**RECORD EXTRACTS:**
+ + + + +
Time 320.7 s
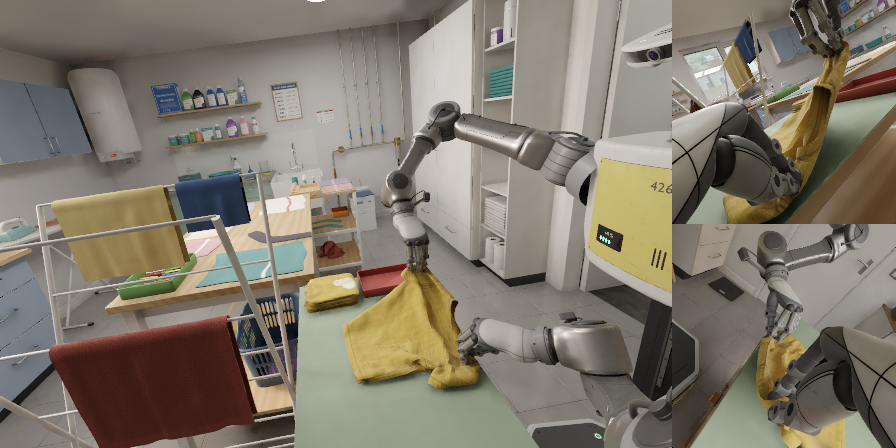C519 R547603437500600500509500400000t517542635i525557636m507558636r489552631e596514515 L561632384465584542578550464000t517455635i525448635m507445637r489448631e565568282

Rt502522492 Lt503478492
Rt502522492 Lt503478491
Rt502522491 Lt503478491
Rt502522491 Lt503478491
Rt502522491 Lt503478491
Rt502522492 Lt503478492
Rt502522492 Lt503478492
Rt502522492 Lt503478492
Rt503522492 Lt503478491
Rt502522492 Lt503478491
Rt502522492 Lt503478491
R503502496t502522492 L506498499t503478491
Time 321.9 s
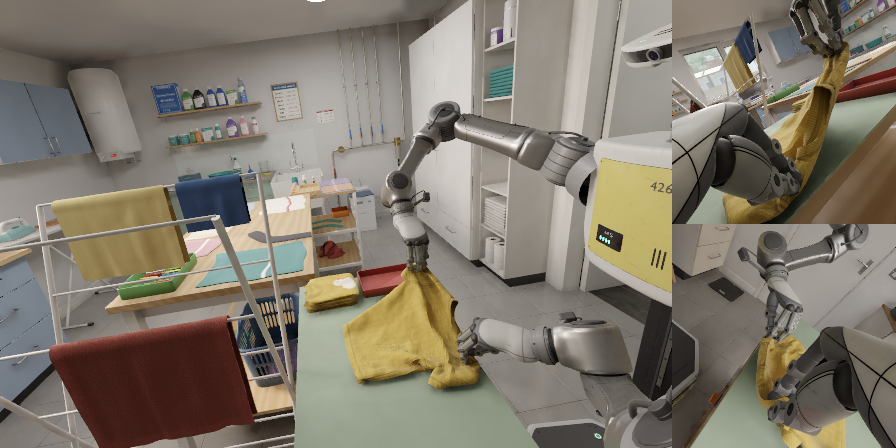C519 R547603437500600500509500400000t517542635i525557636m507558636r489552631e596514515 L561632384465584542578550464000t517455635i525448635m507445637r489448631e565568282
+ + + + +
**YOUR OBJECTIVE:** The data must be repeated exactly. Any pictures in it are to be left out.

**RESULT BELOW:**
Time 320.7 s
C519 R547603437500600500509500400000t517542635i525557636m507558636r489552631e596514515 L561632384465584542578550464000t517455635i525448635m507445637r489448631e565568282

Rt502522492 Lt503478492
Rt502522492 Lt503478491
Rt502522491 Lt503478491
Rt502522491 Lt503478491
Rt502522491 Lt503478491
Rt502522492 Lt503478492
Rt502522492 Lt503478492
Rt502522492 Lt503478492
Rt503522492 Lt503478491
Rt502522492 Lt503478491
Rt502522492 Lt503478491
R503502496t502522492 L506498499t503478491
Time 321.9 s
C519 R547603437500600500509500400000t517542635i525557636m507558636r489552631e596514515 L561632384465584542578550464000t517455635i525448635m507445637r489448631e565568282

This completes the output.